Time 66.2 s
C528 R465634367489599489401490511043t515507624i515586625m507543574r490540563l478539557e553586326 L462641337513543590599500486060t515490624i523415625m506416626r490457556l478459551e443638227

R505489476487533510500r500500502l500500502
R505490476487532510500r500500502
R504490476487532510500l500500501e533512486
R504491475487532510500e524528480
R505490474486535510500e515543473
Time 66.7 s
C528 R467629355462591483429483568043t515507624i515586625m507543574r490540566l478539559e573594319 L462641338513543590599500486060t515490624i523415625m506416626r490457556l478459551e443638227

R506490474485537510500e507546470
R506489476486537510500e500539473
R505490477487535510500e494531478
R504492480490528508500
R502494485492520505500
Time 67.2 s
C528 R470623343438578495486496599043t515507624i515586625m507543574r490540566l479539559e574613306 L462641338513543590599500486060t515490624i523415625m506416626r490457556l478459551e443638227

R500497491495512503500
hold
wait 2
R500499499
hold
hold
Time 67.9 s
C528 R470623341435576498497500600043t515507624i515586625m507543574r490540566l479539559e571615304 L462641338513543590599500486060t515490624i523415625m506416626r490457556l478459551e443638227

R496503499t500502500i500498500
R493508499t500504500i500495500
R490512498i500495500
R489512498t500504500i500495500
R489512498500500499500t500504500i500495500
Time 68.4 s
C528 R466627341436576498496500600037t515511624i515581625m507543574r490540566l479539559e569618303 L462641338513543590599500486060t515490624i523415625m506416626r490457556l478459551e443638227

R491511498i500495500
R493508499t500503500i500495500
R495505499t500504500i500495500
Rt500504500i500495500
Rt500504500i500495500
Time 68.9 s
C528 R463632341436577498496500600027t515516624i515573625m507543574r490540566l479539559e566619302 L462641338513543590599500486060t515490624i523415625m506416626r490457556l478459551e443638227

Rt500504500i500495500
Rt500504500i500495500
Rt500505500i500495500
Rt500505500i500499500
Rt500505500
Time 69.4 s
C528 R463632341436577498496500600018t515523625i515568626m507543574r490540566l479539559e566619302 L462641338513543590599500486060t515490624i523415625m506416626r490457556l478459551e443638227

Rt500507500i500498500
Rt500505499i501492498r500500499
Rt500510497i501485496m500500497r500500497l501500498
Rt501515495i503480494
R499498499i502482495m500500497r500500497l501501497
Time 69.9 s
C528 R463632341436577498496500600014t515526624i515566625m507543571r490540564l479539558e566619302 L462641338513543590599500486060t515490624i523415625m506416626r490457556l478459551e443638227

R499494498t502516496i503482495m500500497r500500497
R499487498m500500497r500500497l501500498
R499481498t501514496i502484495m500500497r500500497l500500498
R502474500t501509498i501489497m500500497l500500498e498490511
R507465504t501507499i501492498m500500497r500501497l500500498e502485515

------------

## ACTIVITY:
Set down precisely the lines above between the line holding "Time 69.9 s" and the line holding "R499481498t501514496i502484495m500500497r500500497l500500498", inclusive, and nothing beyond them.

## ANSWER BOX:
Time 69.9 s
C528 R463632341436577498496500600014t515526624i515566625m507543571r490540564l479539558e566619302 L462641338513543590599500486060t515490624i523415625m506416626r490457556l478459551e443638227

R499494498t502516496i503482495m500500497r500500497
R499487498m500500497r500500497l501500498
R499481498t501514496i502484495m500500497r500500497l500500498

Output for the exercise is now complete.